La pagination d’origine a été respectée, avec sur la page de gauche la description de la croix et sur la page lui faisant face le croquis fait par E. Guiriec et les dimensions de celle-ci.

Les photos d’origine en noir et blanc étaient malheureusement « irrécupérables » sur le document source et nous les avons remplacés par des photos plus récentes.

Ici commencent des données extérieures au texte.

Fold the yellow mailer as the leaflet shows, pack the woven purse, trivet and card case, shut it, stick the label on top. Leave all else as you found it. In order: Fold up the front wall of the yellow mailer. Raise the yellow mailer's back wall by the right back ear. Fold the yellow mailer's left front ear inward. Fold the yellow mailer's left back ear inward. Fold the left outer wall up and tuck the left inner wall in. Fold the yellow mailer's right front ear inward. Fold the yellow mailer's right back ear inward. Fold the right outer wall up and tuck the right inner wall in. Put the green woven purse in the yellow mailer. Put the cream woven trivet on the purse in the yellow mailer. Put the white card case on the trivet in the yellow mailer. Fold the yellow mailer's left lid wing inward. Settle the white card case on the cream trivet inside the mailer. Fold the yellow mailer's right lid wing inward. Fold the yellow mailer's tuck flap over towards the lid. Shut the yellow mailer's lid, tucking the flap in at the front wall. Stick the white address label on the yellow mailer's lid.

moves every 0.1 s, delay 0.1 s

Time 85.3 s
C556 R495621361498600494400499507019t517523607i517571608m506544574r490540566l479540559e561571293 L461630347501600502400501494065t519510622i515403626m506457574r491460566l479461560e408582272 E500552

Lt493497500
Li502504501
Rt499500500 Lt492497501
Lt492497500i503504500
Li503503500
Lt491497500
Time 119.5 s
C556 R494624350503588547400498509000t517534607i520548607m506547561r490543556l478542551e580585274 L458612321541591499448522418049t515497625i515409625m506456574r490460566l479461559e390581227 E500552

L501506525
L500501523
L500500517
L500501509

Elles datent cependant de 2011 pour la plupart, une nouvelle campagne de photos est prévue pour cette année.

Nous avons également ajouté les coordonnées de chaque croix (à leur emplacement actuel).

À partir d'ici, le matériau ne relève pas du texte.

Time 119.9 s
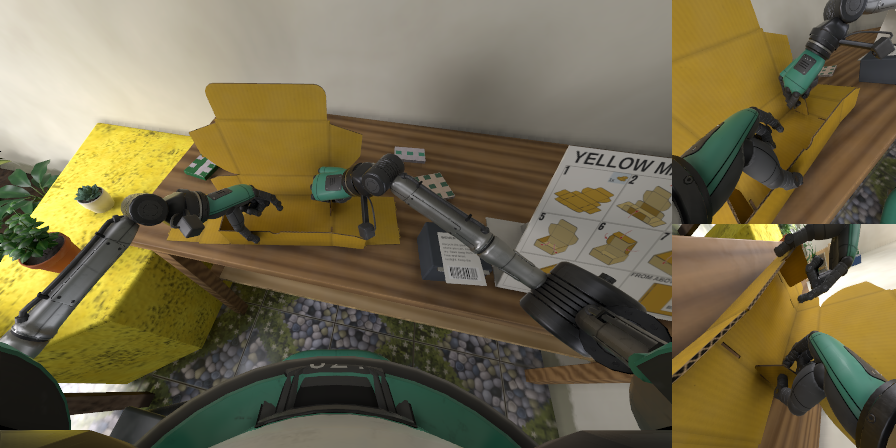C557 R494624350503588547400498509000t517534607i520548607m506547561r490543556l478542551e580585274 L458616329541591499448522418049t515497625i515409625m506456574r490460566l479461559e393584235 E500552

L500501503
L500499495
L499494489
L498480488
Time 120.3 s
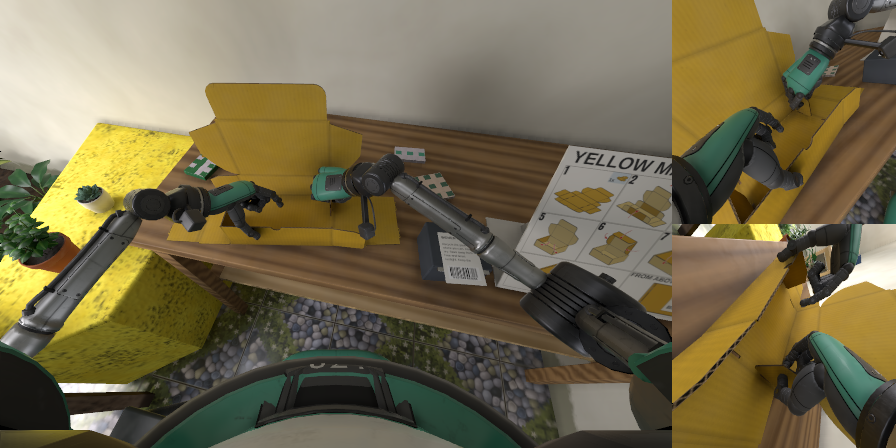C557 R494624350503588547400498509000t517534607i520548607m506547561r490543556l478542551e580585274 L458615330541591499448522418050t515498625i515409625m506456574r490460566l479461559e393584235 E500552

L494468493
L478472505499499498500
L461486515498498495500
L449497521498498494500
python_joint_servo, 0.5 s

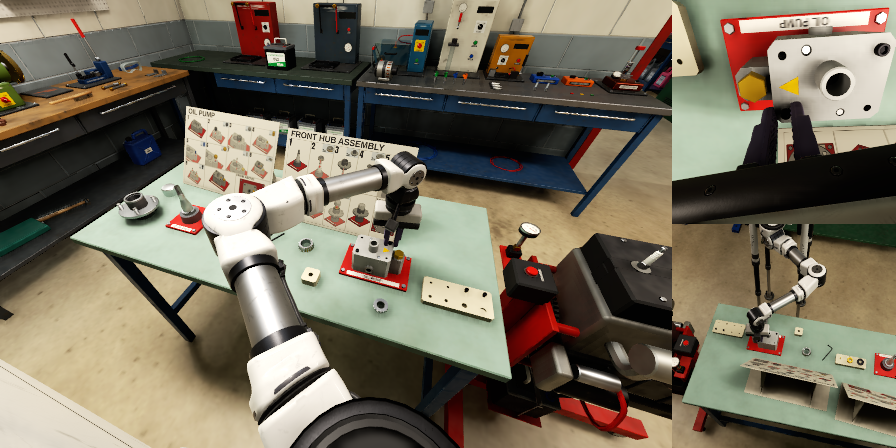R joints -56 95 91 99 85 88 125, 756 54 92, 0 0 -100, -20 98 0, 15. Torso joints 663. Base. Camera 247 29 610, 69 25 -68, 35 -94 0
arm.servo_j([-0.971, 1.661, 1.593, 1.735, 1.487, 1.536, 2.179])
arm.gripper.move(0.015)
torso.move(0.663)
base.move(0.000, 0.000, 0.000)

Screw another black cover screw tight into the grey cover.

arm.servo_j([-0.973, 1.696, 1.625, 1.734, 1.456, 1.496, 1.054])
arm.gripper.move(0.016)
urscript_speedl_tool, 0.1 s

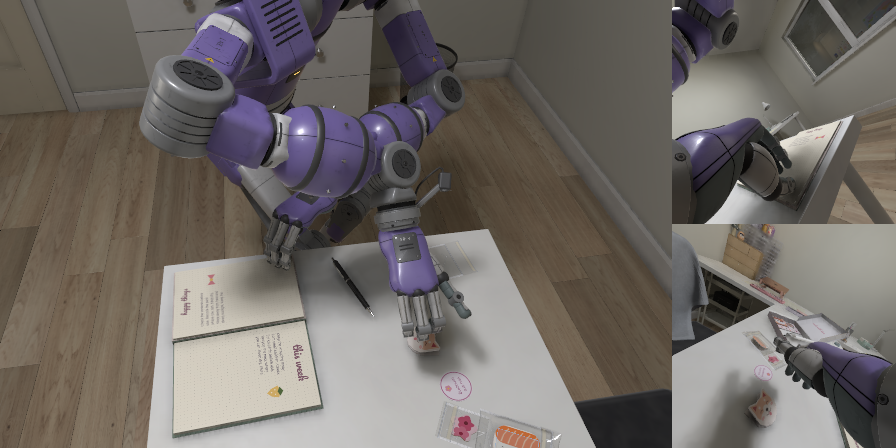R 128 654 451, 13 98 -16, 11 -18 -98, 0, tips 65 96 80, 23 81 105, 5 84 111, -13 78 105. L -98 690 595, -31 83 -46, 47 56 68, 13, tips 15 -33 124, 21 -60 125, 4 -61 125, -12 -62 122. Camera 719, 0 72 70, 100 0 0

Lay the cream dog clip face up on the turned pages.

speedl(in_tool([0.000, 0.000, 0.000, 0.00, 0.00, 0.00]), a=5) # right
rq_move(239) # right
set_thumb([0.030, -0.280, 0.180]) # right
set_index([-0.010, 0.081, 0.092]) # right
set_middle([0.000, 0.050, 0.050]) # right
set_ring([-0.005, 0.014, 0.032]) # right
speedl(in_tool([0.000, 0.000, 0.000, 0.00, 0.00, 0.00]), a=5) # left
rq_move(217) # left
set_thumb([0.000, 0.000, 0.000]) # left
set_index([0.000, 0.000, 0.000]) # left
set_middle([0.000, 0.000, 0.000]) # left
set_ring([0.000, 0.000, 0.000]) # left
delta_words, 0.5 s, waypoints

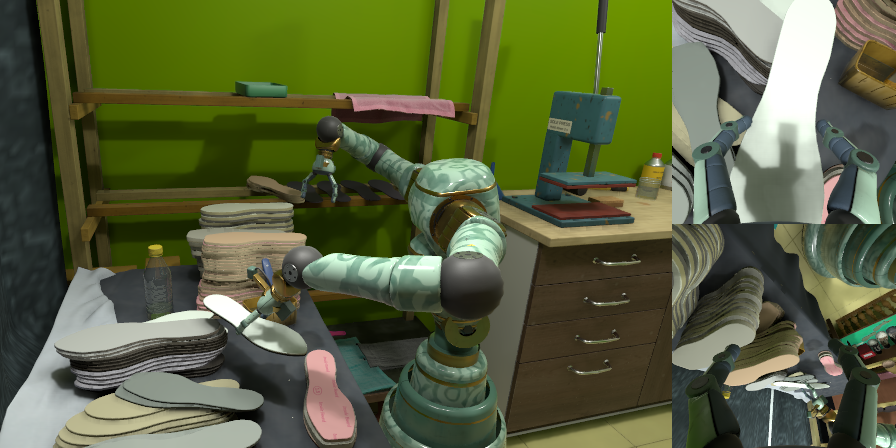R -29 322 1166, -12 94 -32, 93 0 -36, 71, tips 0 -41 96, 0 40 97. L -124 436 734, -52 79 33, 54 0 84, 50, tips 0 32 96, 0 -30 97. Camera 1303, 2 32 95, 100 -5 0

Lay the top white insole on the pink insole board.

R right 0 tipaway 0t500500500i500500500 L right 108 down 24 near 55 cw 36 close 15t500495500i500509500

Et pour les « nouvelles croix » qui ont réapparues depuis l’inventaire initial, nous avons choisi de les numéroter à partir de 901 pour ne pas perturber la séquence d’E. Guiriec.

Croix disparues

A la Révolution de 1789, beaucoup de statues ont été décapitées, beaucoup de mutilées ou mises en miettes. Quelques morceaux furent recueillis par des mains pieuses, et enfouis dans les soubassements des grandes croix… En plus des morceaux qui sont encore visibles dans les soubassements de la croix du NAOUNT (EGU 100) et de celle de KERGRATIAS (EGU 48).

Certaines croix semblent avoir disparu à tout jamais, Anteren (EGU 1), Beg ar c’hastel (EGU 8) (la stèle est toujours là), Kerezoc (EGU 41bis), Kervener (EGU 64), Kerveogant (EGU 65), Kiella (EGU 68), Perros (EGU 101bis). Peut-être sommes-nous simplement passés à côté ?

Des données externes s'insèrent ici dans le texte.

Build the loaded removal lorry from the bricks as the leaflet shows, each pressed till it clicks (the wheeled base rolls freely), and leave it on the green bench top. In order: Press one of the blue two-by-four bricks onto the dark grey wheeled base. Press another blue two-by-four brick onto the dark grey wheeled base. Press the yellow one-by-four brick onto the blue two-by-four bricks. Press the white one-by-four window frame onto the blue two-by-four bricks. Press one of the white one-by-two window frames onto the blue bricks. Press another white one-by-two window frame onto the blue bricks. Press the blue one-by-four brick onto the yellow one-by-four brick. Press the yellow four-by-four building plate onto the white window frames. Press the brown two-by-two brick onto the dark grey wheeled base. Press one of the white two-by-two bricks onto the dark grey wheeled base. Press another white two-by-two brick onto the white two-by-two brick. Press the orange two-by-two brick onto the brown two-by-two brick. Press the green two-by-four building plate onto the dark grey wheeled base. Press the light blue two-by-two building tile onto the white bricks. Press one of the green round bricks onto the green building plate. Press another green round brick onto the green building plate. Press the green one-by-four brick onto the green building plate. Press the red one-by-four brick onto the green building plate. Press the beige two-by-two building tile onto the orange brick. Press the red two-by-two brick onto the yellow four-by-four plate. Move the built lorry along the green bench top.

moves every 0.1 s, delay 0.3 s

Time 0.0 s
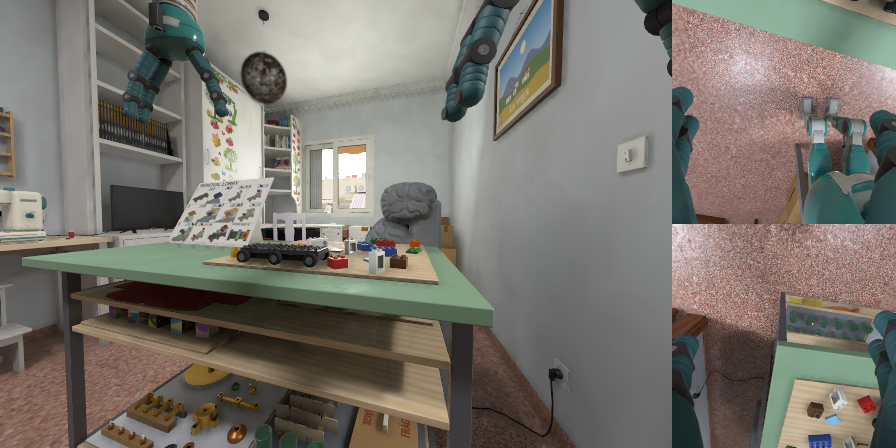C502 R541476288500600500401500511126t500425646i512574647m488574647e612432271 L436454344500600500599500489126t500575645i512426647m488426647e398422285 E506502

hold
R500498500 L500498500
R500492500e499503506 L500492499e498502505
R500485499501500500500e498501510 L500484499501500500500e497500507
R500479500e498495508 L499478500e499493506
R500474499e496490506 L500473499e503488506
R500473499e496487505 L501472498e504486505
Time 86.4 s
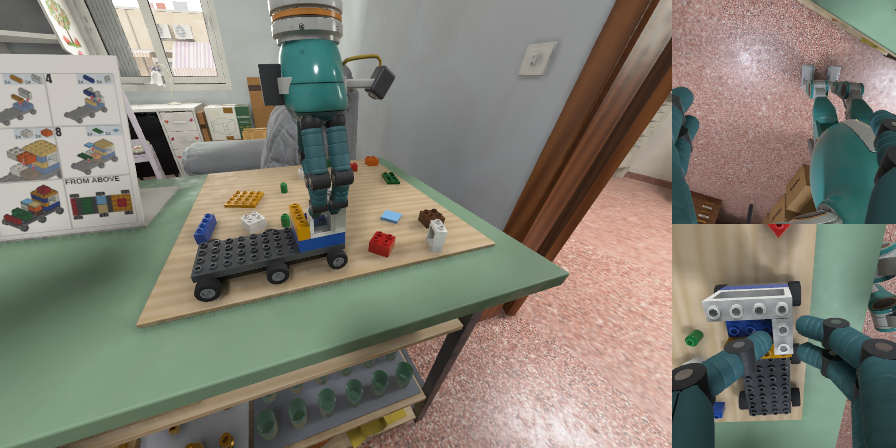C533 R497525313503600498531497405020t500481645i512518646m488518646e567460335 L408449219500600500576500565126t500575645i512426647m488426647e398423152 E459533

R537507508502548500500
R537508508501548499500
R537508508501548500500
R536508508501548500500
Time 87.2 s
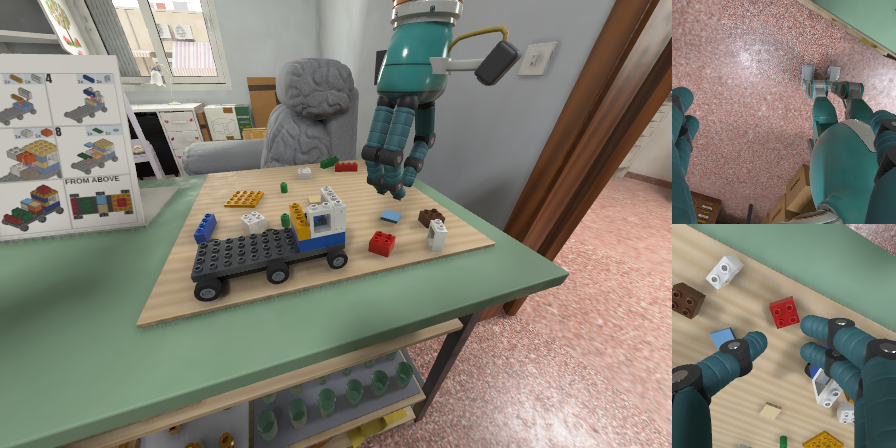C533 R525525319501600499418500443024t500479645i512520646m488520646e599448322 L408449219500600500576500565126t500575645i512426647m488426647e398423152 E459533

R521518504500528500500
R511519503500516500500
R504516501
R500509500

Lorsqu’en 1980, Eugène Guiriec entreprit la réalisation de son « Répertoire », il dressa également l’inventaire des croix connues et disparues : Carpont (croix en bois), Dreinoc (croix en bois), Goarivan (croix en pierre), île d’Erc’h (île des américains, deux croix en fer), Kerambars (croix en pierre), Kerdudan, Kerneac’h an Traon (cette croix a retrouvé sa place), Lienen (croix en pierre).

Vestiges de croix

la PIETA qui repose sur un socle, contre le pavillon du tourisme, près de l’église. Légèrement mutilée, on voit bien qu’elle provient d’une croix: elle s’adosse à un fût circulaire, de 0,20 m. de diamètre environ.

la statue de St JEAN L’EVANGELISTE lui fait pendant, sur le même pignon: l’apôtre est assis ; des mains, il tient un livre ouvert sur un piédestal ; à ses pieds, un aigle mutilé.

la statue de Ste MARIE-MADELEINE, dans la chapelle St-Laurent : la sainte est à genoux, un vase de parfum à son côté.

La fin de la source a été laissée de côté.